Competition also drove FirstMerit to enhance its Wealth Management division. Larger banks were calling on affluent FirstMerit customers, and FirstMerit management felt that the company needed to put its arms around their relationships and close off competition.
Under the reorganized approach to wealth management, the Private Client Services relationship manager had the express task of bringing to bear all the internal resources a client might need to address his entire financial picture. These resources include specific groups with a focus on different disciplines. For instance, FirstMerit Trust, which has a lengthy tenure at FirstMerit, offered a large cap growth as well as fixed-income asset management product. FirstMerit’s captive insurance group, Abell & Associates, provided insurance and executive-compensation consulting services. The newly formed Wealth Management Services group provided financial-planning services as well as asset-management services. Finally, FirstMerit Investment Services provided securities brokerage and other transaction services, which Wealth Management Services clients could use for their personal trading.
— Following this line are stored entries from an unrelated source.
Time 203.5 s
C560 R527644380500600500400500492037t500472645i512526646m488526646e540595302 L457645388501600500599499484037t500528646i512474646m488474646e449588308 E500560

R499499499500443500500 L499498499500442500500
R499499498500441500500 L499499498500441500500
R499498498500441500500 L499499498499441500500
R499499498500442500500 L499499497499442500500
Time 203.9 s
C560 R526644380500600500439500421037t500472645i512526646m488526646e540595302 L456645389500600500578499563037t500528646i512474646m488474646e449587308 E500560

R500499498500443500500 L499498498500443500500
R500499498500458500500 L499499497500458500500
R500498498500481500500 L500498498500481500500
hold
Under the new regime, rather than leading with depository, lending or cash management services, Private Client Services relationship managers lead with absolutely nothing. That is, when these relationship managers meet with bank clients or prospects outside of the bank, their only focus is to understand the client’s complete financial picture. The net result of such a meeting or series of meetings is the development of a plan from the firm’s financial planners, which might include a variety of solutions, including or excluding trust services.
This holistic focus on customer needs is delivered in a decentralized fashion. Lending authority is at the local level with loan officers making decisions on loans up to $5 million. Trust is also offered from local offices. And marketing support, though centralized, is focused on local markets.
As FirstMerit began reengineering its wealth-management product offering, one area of particular importance was asset management. Though FirstMerit Trust officers believed in the principals of asset allocation and diversification, trust laws and tradition meant that FirstMerit Trust offered customers only large cap growth and fixed-income asset management through in-house managers.
In the reorganization of FirstMerit’s wealth-management offering, and on the heels of sweeping regulatory changes, FirstMerit began offering clients separately managed account (SMA) services. SMAs are programs offered by banks, brokerages, registered investment advisors, and even mutual fund companies that enable them to allocate their clients’ funds to best-of-breed investment firms. These firms, in turn, manage the assets in individual accounts. FirstMerit is using SMAs extensively with clients who have $1 million or more in investable assets.
In order to install themselves as a vital cog in a client’s entire financial picture, relationship managers at FirstMerit had to expand their breadth of expertise beyond lending and cash management to include financial planning, trust, insurance, estate planning and corporate finance.
Ultimately, the delivery of wealth-management services at FirstMerit has been reengineered for a very specific purpose: client retention. According to the relationship managers on the front line, the reorganized approach is paying off. That is, with the existing bank clients whom they get in front of, the close rate on at least one other Private Client Services offering is quite high.
The details of FirstMerit’s transformation are not an isolated incident. They are indicative of how community and regional banks are responding to regulatory and market change in ways that are transforming the notion of bank-based trust services forever.